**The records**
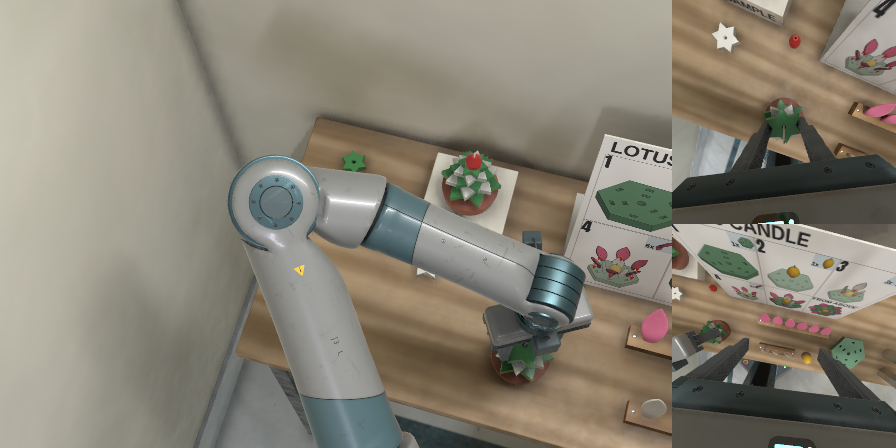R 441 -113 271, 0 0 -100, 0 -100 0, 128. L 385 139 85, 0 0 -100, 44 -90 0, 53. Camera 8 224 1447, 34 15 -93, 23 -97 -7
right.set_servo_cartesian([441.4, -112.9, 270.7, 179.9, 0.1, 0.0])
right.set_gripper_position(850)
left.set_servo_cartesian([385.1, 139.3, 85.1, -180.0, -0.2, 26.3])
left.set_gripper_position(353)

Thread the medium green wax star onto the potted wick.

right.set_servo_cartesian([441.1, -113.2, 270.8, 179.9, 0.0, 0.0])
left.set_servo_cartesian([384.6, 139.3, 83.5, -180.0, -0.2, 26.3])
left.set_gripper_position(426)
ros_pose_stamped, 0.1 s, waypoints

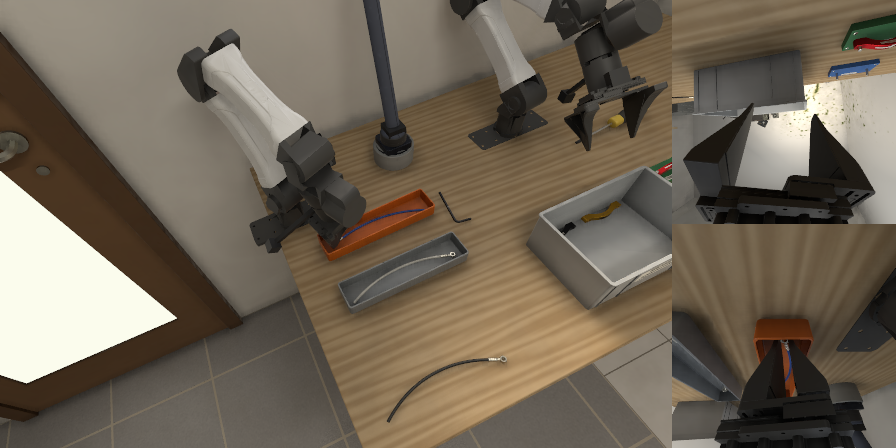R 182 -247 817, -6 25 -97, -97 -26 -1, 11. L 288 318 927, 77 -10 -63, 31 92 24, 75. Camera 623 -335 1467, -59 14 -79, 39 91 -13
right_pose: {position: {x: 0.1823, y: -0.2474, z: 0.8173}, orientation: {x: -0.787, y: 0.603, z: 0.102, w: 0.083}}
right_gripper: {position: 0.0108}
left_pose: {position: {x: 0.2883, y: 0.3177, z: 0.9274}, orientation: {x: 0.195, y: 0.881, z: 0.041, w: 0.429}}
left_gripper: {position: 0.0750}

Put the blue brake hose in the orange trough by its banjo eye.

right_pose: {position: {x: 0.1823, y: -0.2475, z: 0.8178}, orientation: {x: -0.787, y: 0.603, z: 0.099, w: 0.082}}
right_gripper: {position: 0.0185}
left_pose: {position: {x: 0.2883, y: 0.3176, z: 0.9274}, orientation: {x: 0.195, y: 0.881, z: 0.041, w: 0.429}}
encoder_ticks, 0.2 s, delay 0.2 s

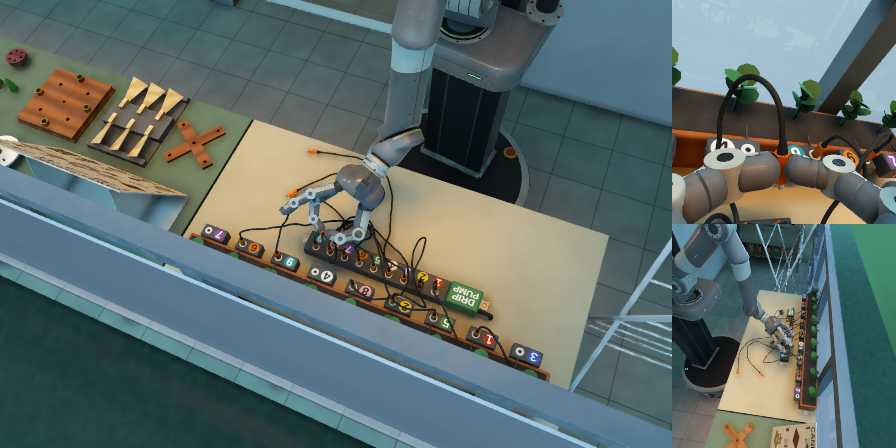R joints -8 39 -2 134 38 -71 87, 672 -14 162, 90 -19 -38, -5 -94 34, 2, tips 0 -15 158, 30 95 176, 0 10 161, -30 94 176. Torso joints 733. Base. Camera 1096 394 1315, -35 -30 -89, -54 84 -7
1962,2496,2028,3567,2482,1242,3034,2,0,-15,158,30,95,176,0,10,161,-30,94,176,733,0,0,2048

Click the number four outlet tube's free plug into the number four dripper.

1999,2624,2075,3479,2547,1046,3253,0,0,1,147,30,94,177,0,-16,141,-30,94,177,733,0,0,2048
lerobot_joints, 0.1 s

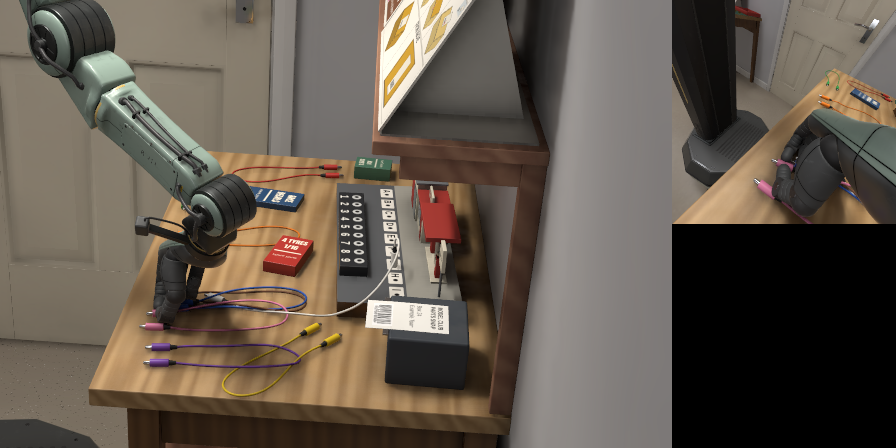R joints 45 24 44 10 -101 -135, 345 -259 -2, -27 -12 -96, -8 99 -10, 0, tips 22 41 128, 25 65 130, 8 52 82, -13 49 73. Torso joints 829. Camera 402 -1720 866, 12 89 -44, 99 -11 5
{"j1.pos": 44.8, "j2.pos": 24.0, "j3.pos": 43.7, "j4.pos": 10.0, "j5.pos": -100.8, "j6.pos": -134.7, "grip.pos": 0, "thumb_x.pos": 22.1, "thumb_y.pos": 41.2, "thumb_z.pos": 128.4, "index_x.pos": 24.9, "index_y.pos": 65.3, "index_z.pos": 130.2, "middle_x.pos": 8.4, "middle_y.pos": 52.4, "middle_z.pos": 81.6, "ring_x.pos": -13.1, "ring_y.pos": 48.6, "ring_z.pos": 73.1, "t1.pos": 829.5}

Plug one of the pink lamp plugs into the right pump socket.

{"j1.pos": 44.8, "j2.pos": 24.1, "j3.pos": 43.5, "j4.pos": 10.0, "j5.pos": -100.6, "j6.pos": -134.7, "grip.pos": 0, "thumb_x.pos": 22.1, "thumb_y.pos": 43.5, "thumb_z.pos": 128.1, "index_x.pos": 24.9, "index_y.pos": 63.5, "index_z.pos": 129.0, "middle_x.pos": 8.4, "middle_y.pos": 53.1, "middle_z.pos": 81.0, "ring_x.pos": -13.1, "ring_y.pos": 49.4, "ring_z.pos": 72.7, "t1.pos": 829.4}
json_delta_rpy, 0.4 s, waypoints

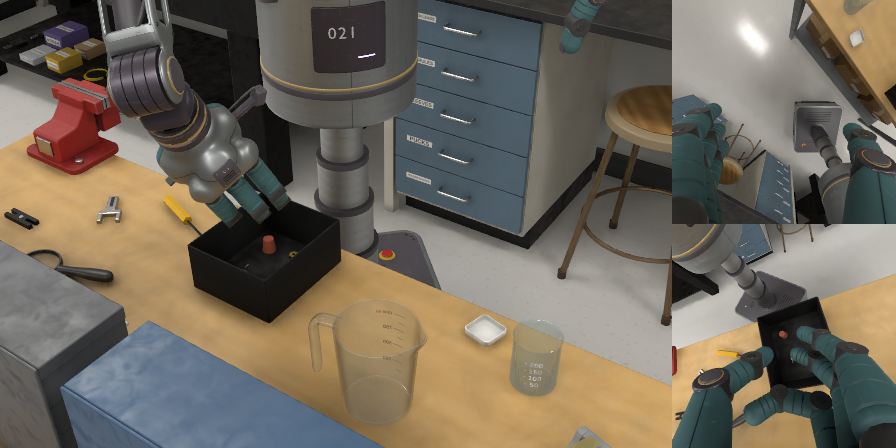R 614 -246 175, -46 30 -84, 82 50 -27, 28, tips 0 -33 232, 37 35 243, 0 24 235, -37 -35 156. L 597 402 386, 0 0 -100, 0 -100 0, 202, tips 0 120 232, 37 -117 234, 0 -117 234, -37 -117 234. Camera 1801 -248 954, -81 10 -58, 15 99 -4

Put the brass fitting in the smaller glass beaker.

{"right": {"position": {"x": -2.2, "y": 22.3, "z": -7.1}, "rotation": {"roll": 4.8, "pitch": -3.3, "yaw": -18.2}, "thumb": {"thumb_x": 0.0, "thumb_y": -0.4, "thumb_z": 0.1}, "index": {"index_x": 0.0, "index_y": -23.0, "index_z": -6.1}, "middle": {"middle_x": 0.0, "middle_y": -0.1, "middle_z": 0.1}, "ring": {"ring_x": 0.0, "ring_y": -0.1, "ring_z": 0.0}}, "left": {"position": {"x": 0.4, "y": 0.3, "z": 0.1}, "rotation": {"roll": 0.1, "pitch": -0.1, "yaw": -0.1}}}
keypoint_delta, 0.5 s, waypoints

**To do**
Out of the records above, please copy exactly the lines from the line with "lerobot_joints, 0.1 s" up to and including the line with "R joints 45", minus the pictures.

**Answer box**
lerobot_joints, 0.1 s

R joints 45 24 44 10 -101 -135, 345 -259 -2, -27 -12 -96, -8 99 -10, 0, tips 22 41 128, 25 65 130, 8 52 82, -13 49 73. Torso joints 829. Camera 402 -1720 866, 12 89 -44, 99 -11 5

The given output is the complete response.